Точка зрения. О прозе последних лет | страница 36



То же самое можно сказать и о речи другого персонажа романа, пожилого рабочего «бабы Миши». Словечко «законно», нарочито пестрящее в тексте, так и остается свидетельством попытки внешними средствами индивидуализировать персонаж: «С новым живет, законно», «Не могу терпеть, законно», «Спасла, законно», «Верую, законно», «Я ее пер, законно… Днем сплю, ночью ахаю, законно». Автор вынужден — с помощью главного героя — «переводить» язык «бабы Миши» на понятный читателю: «Посторонний человек мало бы что понял из рассказа „бабы Миши“, а Георгий представлял все так ясно, как будто был той кровавой черной осенью рядом». И далее в повествовании идет большое отступление, написанное нейтральным слогом, прямо излагающим военный эпизод. Прозаику, в одном случае комментирующему неправильность употребления возвратных глаголов, приходится выступать и в роли толмача.

В отличие от сравнительно высокопоставленного героя романа «Тайные милости», в «Жизнеописании» Ю. Эдлиса действуют скромные — по первому впечатлению — и «неформально» престижные — по размышлению — служащие: теннисный тренер и врач-косметолог.
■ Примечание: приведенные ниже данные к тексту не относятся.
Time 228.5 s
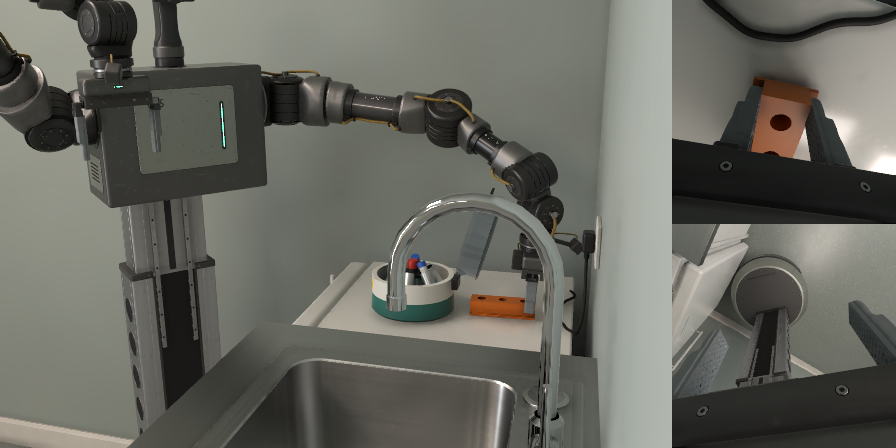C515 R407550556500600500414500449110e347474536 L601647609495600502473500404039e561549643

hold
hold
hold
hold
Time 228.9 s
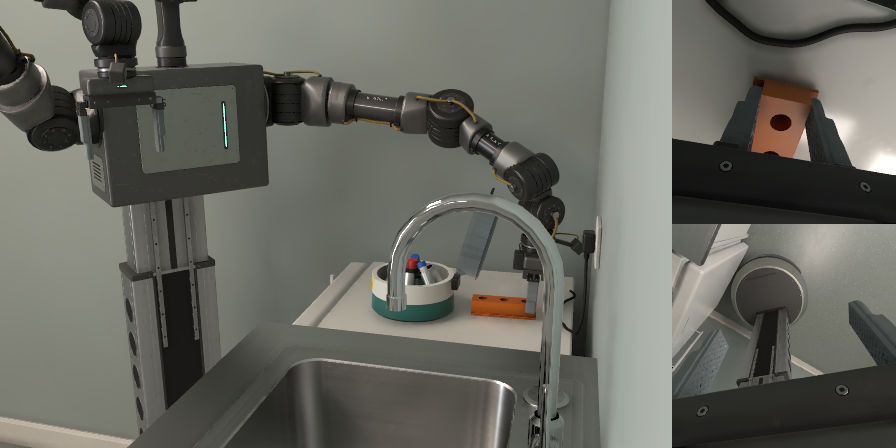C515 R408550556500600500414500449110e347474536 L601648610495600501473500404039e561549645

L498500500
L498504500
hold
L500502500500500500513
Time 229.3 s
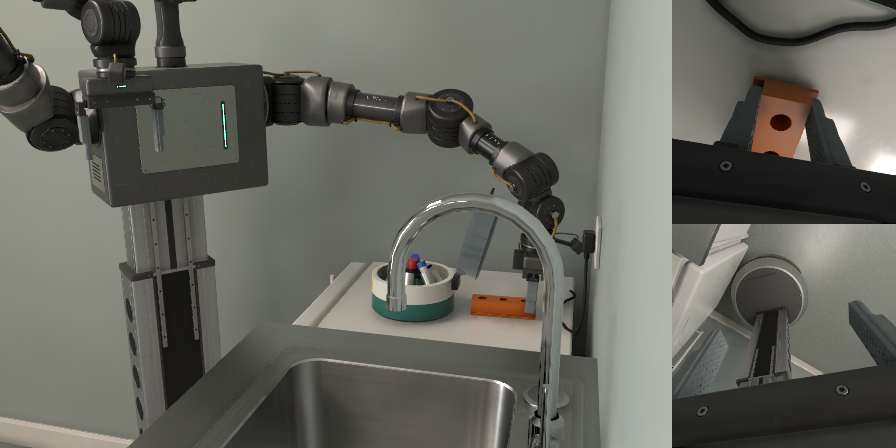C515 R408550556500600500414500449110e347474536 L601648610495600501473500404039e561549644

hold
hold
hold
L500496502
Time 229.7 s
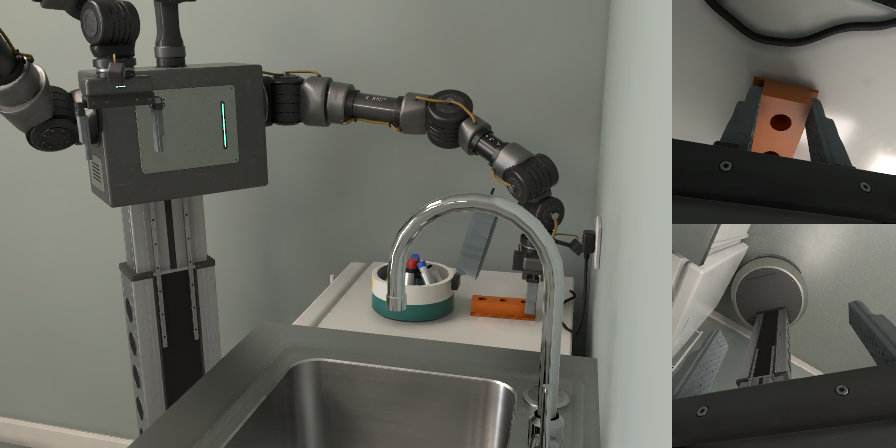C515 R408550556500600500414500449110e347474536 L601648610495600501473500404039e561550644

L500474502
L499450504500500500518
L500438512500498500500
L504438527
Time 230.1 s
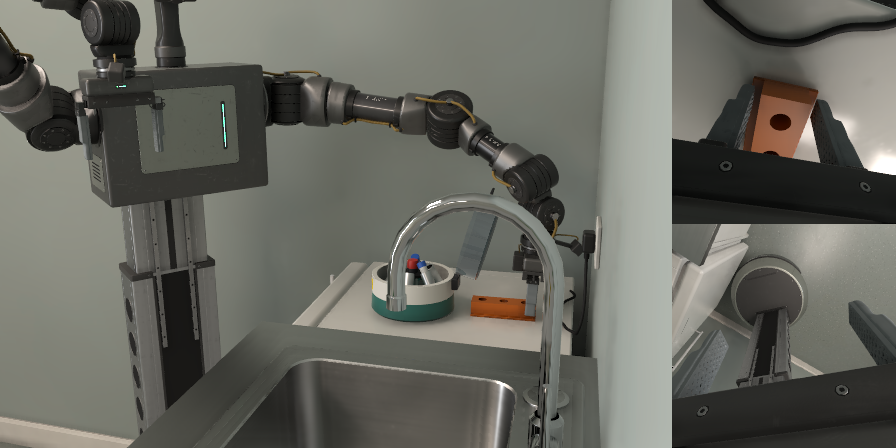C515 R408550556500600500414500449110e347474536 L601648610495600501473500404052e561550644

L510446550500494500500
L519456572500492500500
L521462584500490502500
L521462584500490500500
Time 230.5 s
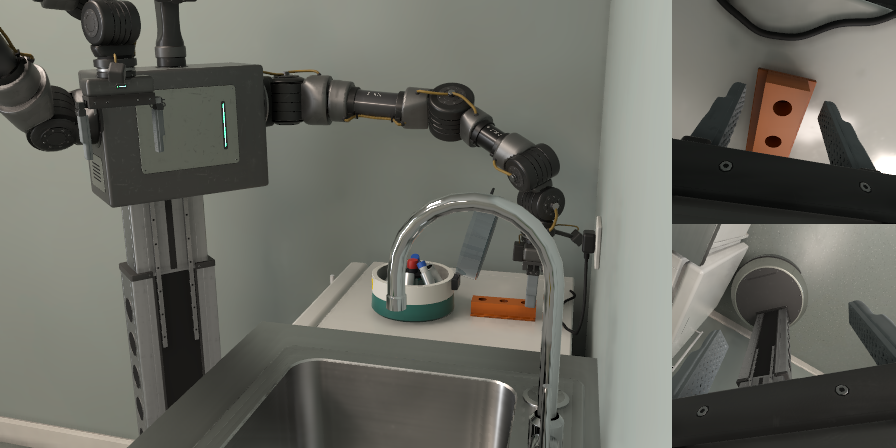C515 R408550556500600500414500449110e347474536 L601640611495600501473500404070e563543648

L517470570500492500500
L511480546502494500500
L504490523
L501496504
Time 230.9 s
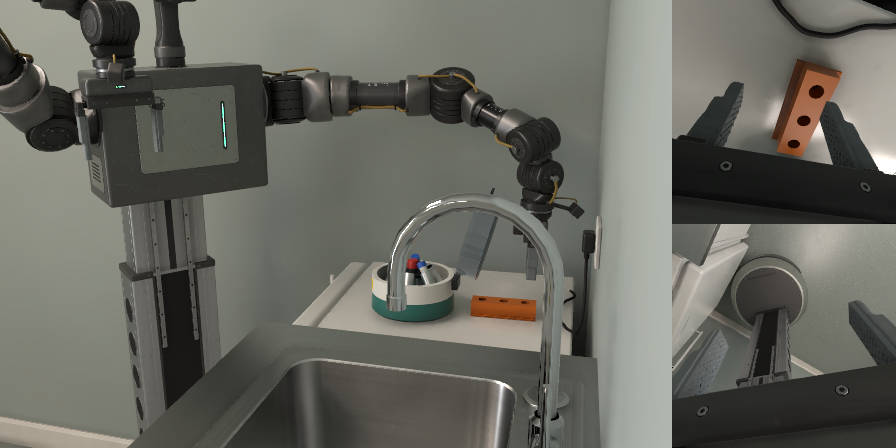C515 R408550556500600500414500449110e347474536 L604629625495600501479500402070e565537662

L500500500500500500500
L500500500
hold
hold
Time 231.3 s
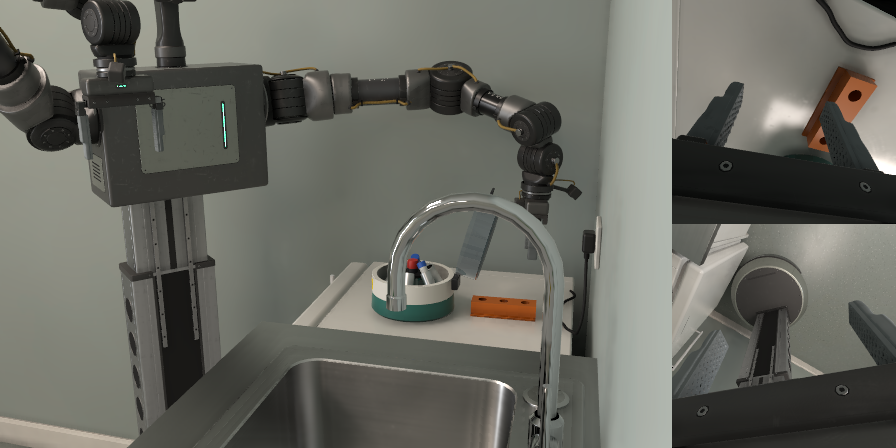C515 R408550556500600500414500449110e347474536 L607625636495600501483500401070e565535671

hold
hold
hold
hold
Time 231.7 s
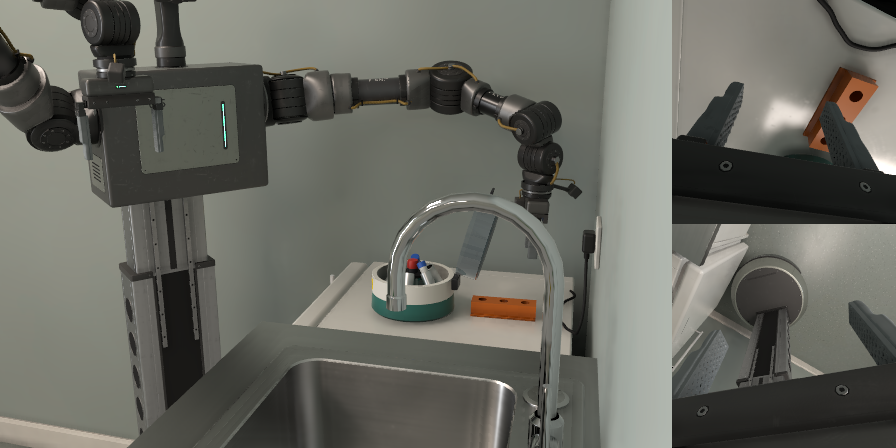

Внезапная любовь, развод, душевные переживания родителей, взрослеющая дочь — сюжетная заявка, мягко говоря, популярна. Но есть и новинка: ушедший из семьи отец брошен своей новой красавицей женой и, обитая вместе со второй тещей, постоянно навещает прежнюю семью, к которой он по-своему привязан, Вскоре после ухода из семьи он дарит дочери канарейку Чипа. Действие охватывает те двенадцать лет, которые и были отпущены маленькой канарейкиной жизни. Название повести подчеркивает авторскую позицию: любая жизнь заслуживает своего летописца…

Демократической русской литературе всегда было чуждо низкое высокомерие по отношению к так называемому «маленькому» человеку. Этот человек — брат твой; негоже и нам пренебрегать выстраданной заповедью и искать героев литературы лишь в среде героических деяний.

В повествовании Ю. Эдлиса проходят судьбы обычных, честно и с добром в душе проживших и проживающих свою жизнь людей. Однако автор, увлекшись ретрообразным перечислением предметов, окружающих героев, несколько смещает ценности, и смерть дедушки, скажем, занимает в повествовании не больше места, чем описание того, как сломал себе лапку вышеупомянутый Чип. Мир, в котором вещи оседают, как пласты ушедшего времени… Гипертрофия вещественного мира, выхваченного из утекающего времени взглядом повествователя, является попыткой не через психологическое переживание, а через судьбу предмета показать процесс жизни. Но вещи становятся не столько шифрами движения времени, сколько замещают человека.